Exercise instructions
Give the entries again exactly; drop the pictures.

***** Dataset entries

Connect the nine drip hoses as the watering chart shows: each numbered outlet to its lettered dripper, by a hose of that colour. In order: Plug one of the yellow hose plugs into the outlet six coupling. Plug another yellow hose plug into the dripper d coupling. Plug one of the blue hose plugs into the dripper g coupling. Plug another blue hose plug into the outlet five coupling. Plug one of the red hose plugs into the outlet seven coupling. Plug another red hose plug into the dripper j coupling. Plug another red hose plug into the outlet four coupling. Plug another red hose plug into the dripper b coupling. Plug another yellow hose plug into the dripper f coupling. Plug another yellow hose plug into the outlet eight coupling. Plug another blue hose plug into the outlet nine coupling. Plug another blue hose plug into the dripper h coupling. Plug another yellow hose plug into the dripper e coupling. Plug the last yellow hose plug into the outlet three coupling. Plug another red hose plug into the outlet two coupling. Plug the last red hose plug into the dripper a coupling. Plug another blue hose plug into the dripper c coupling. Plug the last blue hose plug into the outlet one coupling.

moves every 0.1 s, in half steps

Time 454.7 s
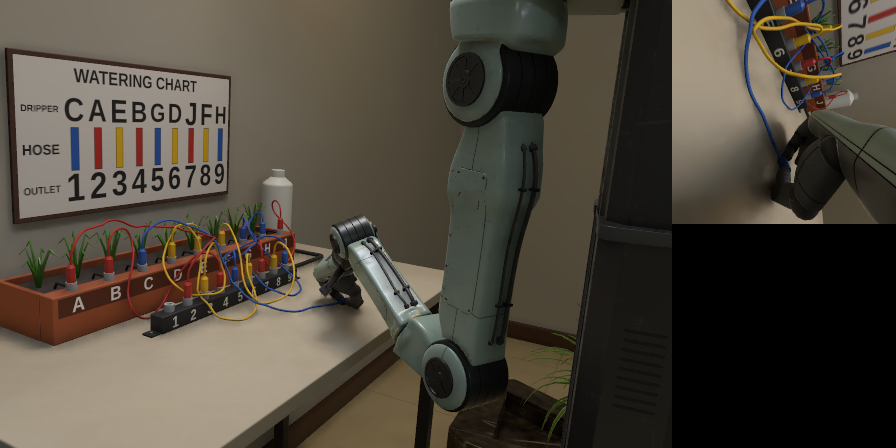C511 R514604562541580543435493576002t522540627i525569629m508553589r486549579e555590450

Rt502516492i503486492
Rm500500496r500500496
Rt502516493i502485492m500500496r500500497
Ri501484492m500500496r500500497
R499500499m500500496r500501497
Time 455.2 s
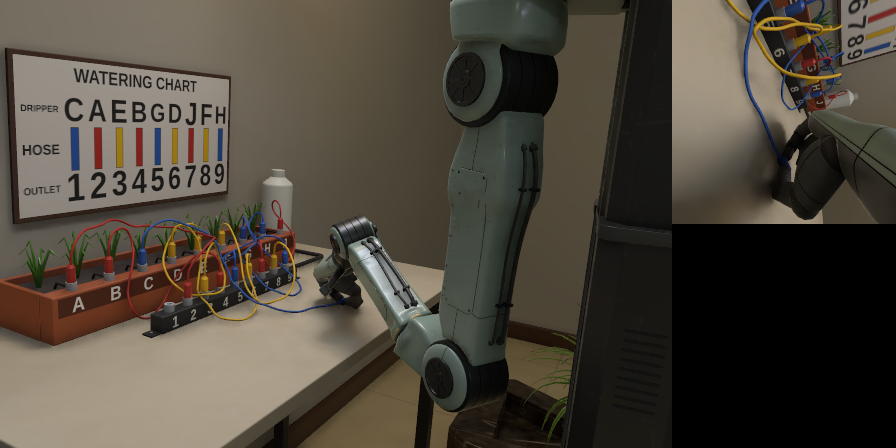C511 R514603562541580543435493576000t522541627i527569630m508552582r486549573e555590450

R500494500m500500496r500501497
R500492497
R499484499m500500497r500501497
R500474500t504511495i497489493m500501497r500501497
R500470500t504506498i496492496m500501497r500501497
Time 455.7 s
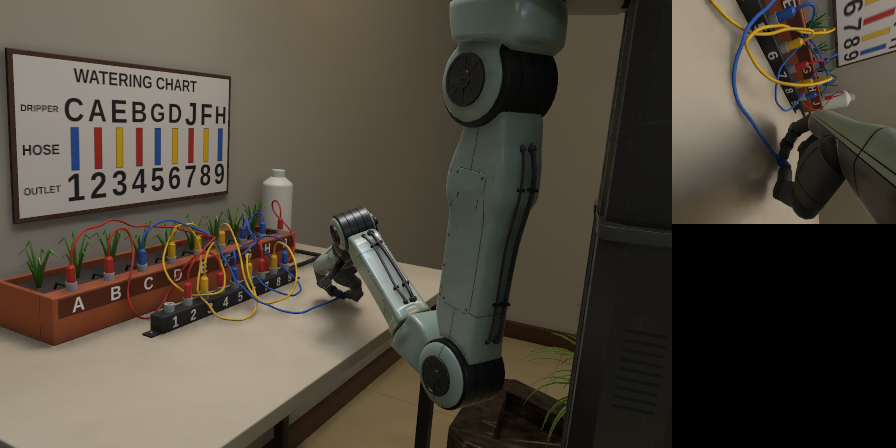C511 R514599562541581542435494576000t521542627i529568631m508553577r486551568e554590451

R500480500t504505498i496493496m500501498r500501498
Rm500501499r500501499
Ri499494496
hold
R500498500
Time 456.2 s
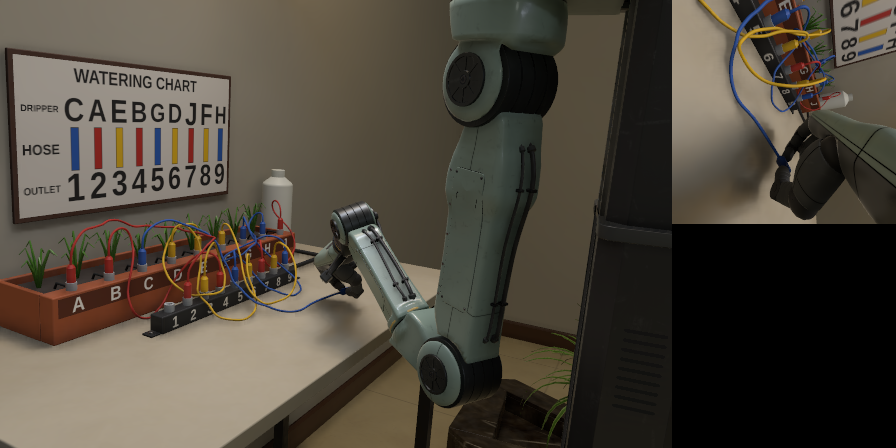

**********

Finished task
Connect the nine drip hoses as the watering chart shows: each numbered outlet to its lettered dripper, by a hose of that colour. In order: Plug one of the yellow hose plugs into the outlet six coupling. Plug another yellow hose plug into the dripper d coupling. Plug one of the blue hose plugs into the dripper g coupling. Plug another blue hose plug into the outlet five coupling. Plug one of the red hose plugs into the outlet seven coupling. Plug another red hose plug into the dripper j coupling. Plug another red hose plug into the outlet four coupling. Plug another red hose plug into the dripper b coupling. Plug another yellow hose plug into the dripper f coupling. Plug another yellow hose plug into the outlet eight coupling. Plug another blue hose plug into the outlet nine coupling. Plug another blue hose plug into the dripper h coupling. Plug another yellow hose plug into the dripper e coupling. Plug the last yellow hose plug into the outlet three coupling. Plug another red hose plug into the outlet two coupling. Plug the last red hose plug into the dripper a coupling. Plug another blue hose plug into the dripper c coupling. Plug the last blue hose plug into the outlet one coupling.

moves every 0.1 s, in half steps

Time 454.7 s
C511 R514604562541580543435493576002t522540627i525569629m508553589r486549579e555590450

Rt502516492i503486492
Rm500500496r500500496
Rt502516493i502485492m500500496r500500497
Ri501484492m500500496r500500497
R499500499m500500496r500501497
Time 455.2 s
C511 R514603562541580543435493576000t522541627i527569630m508552582r486549573e555590450

R500494500m500500496r500501497
R500492497
R499484499m500500497r500501497
R500474500t504511495i497489493m500501497r500501497
R500470500t504506498i496492496m500501497r500501497
Time 455.7 s
C511 R514599562541581542435494576000t521542627i529568631m508553577r486551568e554590451

R500480500t504505498i496493496m500501498r500501498
Rm500501499r500501499
Ri499494496
hold
R500498500
Time 456.2 s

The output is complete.